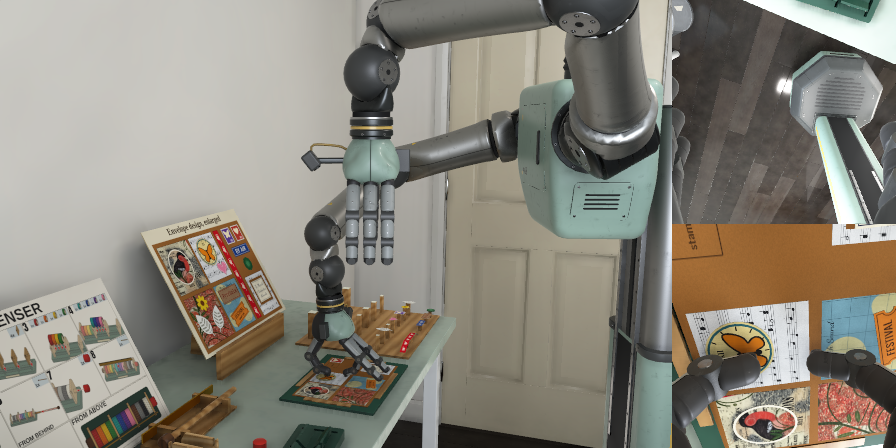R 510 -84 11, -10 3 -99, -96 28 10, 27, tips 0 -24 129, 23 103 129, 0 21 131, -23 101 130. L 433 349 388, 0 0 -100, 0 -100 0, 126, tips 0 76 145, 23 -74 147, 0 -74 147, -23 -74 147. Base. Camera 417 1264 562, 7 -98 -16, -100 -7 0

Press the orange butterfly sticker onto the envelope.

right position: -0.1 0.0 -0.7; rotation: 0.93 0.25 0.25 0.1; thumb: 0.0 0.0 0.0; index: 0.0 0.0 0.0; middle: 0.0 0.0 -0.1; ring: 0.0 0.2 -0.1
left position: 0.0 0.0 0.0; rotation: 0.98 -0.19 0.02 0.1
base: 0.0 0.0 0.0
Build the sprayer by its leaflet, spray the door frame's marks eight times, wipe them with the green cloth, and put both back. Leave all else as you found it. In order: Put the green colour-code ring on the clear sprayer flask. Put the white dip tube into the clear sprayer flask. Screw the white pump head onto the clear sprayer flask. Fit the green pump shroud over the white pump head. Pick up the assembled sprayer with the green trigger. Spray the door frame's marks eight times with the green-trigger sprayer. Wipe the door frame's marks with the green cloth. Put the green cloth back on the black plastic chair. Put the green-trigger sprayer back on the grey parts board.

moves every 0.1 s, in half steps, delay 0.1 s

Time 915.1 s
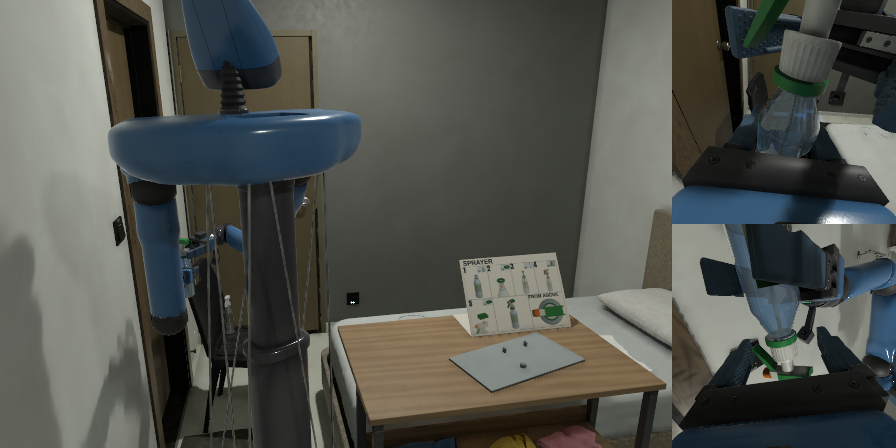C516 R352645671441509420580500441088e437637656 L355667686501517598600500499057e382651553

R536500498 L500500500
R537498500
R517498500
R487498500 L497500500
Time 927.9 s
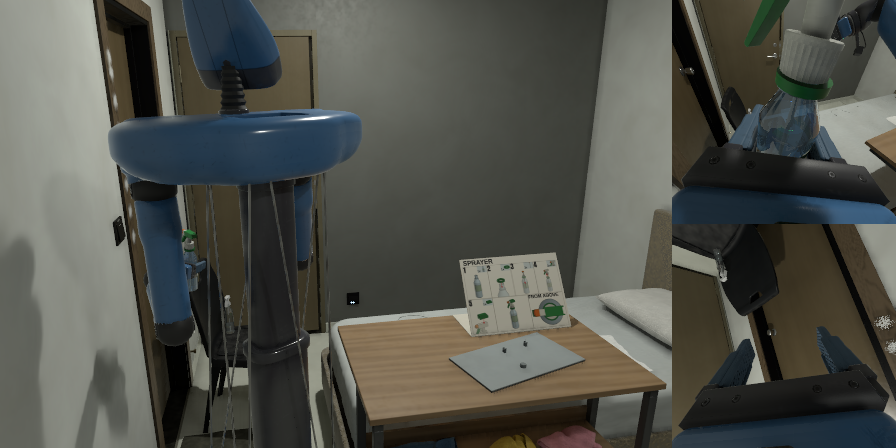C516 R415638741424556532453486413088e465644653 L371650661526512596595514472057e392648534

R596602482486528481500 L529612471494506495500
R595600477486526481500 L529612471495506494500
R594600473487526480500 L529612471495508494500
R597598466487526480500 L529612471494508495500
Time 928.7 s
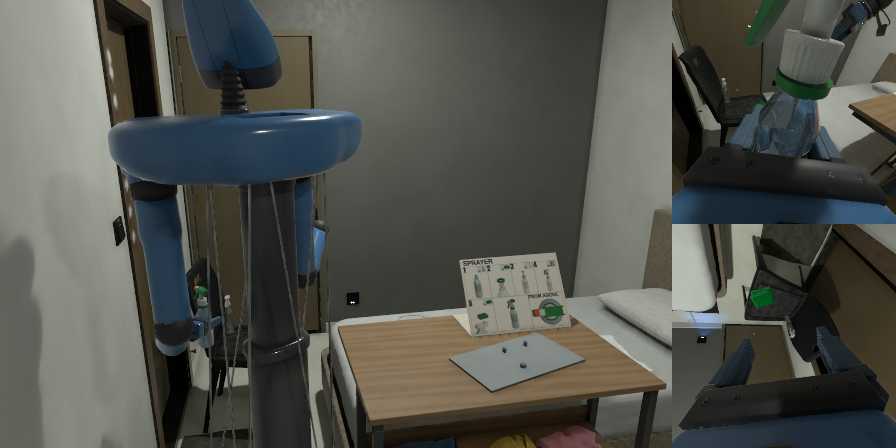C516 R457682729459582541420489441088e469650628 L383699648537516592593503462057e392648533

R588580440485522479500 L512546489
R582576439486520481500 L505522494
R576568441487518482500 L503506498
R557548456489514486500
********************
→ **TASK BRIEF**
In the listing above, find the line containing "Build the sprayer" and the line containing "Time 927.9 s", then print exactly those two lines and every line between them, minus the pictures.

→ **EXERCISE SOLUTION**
Build the sprayer by its leaflet, spray the door frame's marks eight times, wipe them with the green cloth, and put both back. Leave all else as you found it. In order: Put the green colour-code ring on the clear sprayer flask. Put the white dip tube into the clear sprayer flask. Screw the white pump head onto the clear sprayer flask. Fit the green pump shroud over the white pump head. Pick up the assembled sprayer with the green trigger. Spray the door frame's marks eight times with the green-trigger sprayer. Wipe the door frame's marks with the green cloth. Put the green cloth back on the black plastic chair. Put the green-trigger sprayer back on the grey parts board.

moves every 0.1 s, in half steps, delay 0.1 s

Time 915.1 s
C516 R352645671441509420580500441088e437637656 L355667686501517598600500499057e382651553

R536500498 L500500500
R537498500
R517498500
R487498500 L497500500
Time 927.9 s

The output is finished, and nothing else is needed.